Lockheed designed this extra power into the tail: The L-1011 is the only commercial jet that can take off with full nose down trim. This was actually demonstrated to the airlines during the flight testing phase - with full nose down trim (which is a mis-set trim setting but has happened in the past on other aircraft and caused accidents) the pilot is still able to rotate the aircraft and climb away - it takes a lot of control wheel force to do it but it can be done.
In other aircraft, the control column can be pulled full aft but with full nose down trim the nose won't come up for rotation. For those who don't know: Jet upset was an early event that happened more in the 1950's and early 1960' with the commercial jets than we see today - via rough air, the aircraft would get knocked out of it's stablized cruise condition until it was diving towards the ground out of control - the pilots would attempt to pull back on the wheel to get the nose to come up but most of the jets of that era did not have the power to overcome the excessive speed and thus they could not pull the aircraft out of the dive. Yikes!
When the L-1011 was being designed, the airlines wanted to make sure the L-1011 had enough pitch force to do this should it happen - to this day, a TriStar has never been lost as a result of jet upset and not being able to pull out of the resulting dive.
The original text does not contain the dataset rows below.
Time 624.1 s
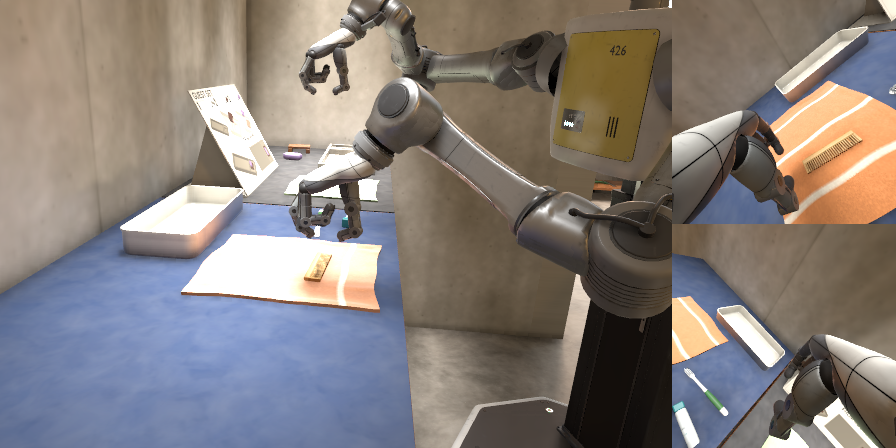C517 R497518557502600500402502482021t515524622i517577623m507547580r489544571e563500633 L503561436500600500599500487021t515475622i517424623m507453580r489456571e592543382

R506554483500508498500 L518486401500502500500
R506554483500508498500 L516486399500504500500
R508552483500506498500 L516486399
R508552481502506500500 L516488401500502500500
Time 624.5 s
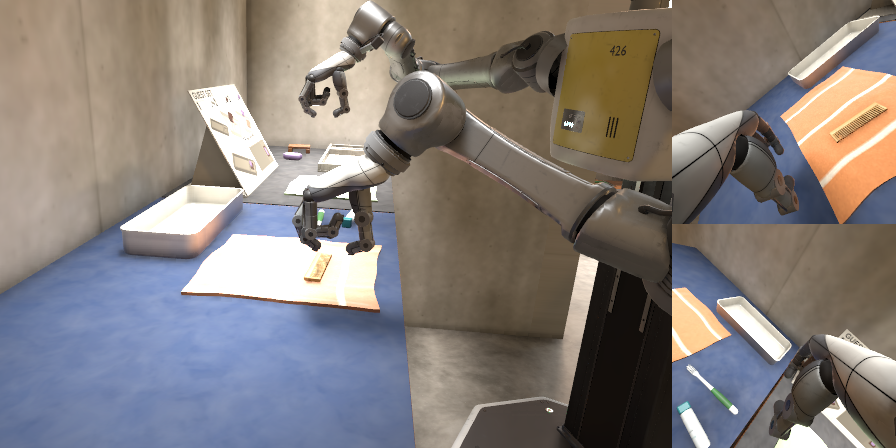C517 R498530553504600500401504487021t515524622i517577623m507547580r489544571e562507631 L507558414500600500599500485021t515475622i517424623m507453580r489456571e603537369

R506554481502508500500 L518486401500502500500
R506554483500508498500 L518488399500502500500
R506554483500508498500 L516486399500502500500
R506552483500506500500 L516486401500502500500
Now on to the technical description of the L-1011 pitch control system. The L-1011 incorporates an all-flying horizontal stabilizer to control movement in the pitch axis. This "all flying tail" is unique in the commercial aircraft industry (but not general aviation). Pitch control on most airplanes are usually controlled by elevators - on the L-1011 however, the primary part of the tail that controls pitch is the front part called the horizontal stabilizer, the leading edge moves up and down - the elevators are attached to the rear spar of this movable stabilizer piece - the elevators do move, yes, but not under direct pilot control.
The elevators move as a direct result of stabilizer movement only via a physical mechanical link: When the stabilizer moves it's nose downward, the elevators deflect upward to increase the camber of the entire tail - this causes a downward moment and thus pulls the entire rear portion of the aircraft in a downward direction - this causes the nose of the aircraft to pitch up. When the pilot pushes the control wheel forward, this causes the stabilizer nose to move up, causing the elevators to deflect downward, increasing the camber effect to cause a lifting moment and thus pull the tail of the aircraft upward and this in turn causes the nose to pitch down.
The L-1011 has four hydraulic systems - by contrast, the DC-10/MD-11 only have three hydraulic systems. All four of the 1011 hydraulic systems power the horizontal stabilizer, any one of which can operate it. Not all of the flight controls are powered by all four of the hydraulic systems - most are powered by three of the four and only the tail is powered by all four - this is because the pitch system is considered to be the most critical.
Like all widebodied commercial jets, the flight controls are only powered by the hydraulics - there is no manual cable backup system - if you lose all the hydraulics to a given flight control, you lose that flight control.
Note1: Recall the UAL DC-10 flight that crashed at Souix City IA. They lost all three of their hydraulic systems!! They had NO hydraulic control of their flight controls. They used differential thrust to control bank and the electric trim motor to control limited pitch movement. When you realize that they had no hydraulics and no flight control surfaces working, it was absolutely amazing that they got anywhere near an airport runway threshold - but they did - they almost made that landing - if that wing just didn't drop - what an outstanding job they did and talk about flying under pressure!
Note 2: Captain Calvin Dryer took off from SFO in a Pan Am B-747 one sunny day. During their taxi, ATC asked them if they could change departure runways. They said "Sure". They started their take off roll. Suddenly, the end of the runway came up way too soon and Calvin just rotated - early - there was nothing else he could do! No runway remaining to abort, he had some speed but a bit shy of Vr.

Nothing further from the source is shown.